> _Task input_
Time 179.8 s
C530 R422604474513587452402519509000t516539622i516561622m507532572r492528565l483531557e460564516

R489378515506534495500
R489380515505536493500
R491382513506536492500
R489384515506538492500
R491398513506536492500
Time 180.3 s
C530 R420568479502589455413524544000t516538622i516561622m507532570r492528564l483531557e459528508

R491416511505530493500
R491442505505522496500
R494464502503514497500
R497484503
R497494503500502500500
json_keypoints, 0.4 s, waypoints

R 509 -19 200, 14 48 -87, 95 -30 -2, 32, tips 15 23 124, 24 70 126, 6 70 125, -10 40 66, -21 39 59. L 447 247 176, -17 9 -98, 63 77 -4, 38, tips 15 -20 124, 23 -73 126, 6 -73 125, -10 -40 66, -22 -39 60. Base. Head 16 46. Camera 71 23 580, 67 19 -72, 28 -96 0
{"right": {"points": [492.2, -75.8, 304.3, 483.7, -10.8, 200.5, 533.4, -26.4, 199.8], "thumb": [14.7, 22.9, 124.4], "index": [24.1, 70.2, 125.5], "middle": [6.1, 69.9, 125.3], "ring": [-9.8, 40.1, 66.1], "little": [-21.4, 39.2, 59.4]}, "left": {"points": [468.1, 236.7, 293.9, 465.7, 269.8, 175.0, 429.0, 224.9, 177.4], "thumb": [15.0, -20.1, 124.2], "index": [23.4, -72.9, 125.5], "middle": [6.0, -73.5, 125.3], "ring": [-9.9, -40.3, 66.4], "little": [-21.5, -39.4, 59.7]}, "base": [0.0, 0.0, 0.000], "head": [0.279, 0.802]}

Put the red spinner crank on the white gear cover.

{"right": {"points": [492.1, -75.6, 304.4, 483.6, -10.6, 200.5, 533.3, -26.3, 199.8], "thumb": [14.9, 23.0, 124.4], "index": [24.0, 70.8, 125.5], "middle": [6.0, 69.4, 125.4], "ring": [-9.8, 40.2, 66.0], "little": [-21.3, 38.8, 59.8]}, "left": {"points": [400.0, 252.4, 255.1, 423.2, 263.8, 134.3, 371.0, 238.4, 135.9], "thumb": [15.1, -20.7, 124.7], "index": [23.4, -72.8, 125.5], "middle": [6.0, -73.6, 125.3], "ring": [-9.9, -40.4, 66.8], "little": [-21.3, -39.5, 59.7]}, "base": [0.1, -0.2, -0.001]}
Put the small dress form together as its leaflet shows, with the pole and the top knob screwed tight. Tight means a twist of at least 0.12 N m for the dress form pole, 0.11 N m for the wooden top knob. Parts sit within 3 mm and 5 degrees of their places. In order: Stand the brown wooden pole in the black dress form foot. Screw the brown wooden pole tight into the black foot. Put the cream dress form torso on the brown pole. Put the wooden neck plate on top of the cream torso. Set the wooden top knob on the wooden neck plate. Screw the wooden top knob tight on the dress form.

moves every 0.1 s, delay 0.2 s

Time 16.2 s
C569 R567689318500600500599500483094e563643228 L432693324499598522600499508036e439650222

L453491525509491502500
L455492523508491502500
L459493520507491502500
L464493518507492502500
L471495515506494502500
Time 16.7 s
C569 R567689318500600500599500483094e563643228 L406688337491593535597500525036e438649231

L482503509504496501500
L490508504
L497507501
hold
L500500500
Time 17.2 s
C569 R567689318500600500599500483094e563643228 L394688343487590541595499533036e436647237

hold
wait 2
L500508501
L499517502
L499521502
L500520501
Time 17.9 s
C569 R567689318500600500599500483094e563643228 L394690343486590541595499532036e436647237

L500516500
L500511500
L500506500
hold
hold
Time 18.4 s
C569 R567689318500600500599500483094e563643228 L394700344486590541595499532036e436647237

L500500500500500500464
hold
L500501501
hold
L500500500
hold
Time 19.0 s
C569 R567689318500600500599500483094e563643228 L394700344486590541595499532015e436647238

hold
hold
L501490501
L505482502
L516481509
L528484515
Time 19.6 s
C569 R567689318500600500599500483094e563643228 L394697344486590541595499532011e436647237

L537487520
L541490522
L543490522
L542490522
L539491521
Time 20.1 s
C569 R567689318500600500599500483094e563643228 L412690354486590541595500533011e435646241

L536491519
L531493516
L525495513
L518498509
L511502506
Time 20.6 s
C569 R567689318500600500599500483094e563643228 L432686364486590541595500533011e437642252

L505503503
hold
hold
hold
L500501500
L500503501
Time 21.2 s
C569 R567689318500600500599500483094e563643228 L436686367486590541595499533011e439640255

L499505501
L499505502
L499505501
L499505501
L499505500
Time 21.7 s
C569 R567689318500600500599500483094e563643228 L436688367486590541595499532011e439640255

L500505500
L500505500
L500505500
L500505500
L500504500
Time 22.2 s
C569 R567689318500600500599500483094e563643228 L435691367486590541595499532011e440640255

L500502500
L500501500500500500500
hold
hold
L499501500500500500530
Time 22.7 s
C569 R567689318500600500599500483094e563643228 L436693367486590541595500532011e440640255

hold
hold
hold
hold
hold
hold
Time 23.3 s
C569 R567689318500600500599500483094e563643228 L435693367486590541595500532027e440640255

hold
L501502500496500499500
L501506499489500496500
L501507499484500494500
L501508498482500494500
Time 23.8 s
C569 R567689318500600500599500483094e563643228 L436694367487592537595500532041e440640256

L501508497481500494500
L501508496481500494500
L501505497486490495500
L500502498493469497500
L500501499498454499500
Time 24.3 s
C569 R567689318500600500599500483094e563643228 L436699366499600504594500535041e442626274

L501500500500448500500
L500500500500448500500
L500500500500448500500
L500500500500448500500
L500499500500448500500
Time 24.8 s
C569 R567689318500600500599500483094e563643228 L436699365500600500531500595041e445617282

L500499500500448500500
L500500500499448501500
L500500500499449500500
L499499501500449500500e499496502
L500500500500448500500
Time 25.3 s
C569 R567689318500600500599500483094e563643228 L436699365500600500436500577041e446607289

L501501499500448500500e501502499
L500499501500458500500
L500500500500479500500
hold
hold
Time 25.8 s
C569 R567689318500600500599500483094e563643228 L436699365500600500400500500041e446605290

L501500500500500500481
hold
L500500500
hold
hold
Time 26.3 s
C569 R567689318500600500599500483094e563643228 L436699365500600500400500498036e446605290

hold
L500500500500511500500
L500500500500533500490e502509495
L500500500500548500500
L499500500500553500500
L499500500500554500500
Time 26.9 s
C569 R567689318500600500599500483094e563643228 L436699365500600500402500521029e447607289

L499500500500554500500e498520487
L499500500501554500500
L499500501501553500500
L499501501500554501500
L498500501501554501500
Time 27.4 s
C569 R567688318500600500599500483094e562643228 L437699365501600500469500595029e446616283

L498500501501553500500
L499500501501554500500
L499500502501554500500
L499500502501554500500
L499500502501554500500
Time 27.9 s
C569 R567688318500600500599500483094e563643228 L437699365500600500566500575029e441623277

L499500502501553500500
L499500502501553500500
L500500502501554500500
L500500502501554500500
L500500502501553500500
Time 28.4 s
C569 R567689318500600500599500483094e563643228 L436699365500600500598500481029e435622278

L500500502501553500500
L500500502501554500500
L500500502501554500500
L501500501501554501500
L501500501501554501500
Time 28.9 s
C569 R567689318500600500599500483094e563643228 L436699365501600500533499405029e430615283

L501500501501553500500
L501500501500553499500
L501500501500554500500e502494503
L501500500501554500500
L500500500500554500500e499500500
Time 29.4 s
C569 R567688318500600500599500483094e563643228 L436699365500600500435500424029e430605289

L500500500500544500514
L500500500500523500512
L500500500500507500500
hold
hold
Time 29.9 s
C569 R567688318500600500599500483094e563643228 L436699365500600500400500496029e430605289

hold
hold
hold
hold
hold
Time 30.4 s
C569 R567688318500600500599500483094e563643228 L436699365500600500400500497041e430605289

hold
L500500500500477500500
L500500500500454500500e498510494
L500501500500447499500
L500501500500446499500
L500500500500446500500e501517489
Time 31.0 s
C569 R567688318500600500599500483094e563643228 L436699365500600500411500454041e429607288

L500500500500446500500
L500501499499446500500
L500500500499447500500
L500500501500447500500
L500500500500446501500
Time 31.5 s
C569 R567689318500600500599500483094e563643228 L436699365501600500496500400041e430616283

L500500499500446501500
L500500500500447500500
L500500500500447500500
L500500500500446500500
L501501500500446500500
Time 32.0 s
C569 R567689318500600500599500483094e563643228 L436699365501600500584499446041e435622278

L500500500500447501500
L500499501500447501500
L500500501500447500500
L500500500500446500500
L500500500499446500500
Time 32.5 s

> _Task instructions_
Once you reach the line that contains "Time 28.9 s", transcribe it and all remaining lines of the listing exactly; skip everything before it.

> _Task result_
Time 28.9 s
C569 R567689318500600500599500483094e563643228 L436699365501600500533499405029e430615283

L501500501501553500500
L501500501500553499500
L501500501500554500500e502494503
L501500500501554500500
L500500500500554500500e499500500
Time 29.4 s
C569 R567688318500600500599500483094e563643228 L436699365500600500435500424029e430605289

L500500500500544500514
L500500500500523500512
L500500500500507500500
hold
hold
Time 29.9 s
C569 R567688318500600500599500483094e563643228 L436699365500600500400500496029e430605289

hold
hold
hold
hold
hold
Time 30.4 s
C569 R567688318500600500599500483094e563643228 L436699365500600500400500497041e430605289

hold
L500500500500477500500
L500500500500454500500e498510494
L500501500500447499500
L500501500500446499500
L500500500500446500500e501517489
Time 31.0 s
C569 R567688318500600500599500483094e563643228 L436699365500600500411500454041e429607288

L500500500500446500500
L500501499499446500500
L500500500499447500500
L500500501500447500500
L500500500500446501500
Time 31.5 s
C569 R567689318500600500599500483094e563643228 L436699365501600500496500400041e430616283

L500500499500446501500
L500500500500447500500
L500500500500447500500
L500500500500446500500
L501501500500446500500
Time 32.0 s
C569 R567689318500600500599500483094e563643228 L436699365501600500584499446041e435622278

L500500500500447501500
L500499501500447501500
L500500501500447500500
L500500500500446500500
L500500500499446500500
Time 32.5 s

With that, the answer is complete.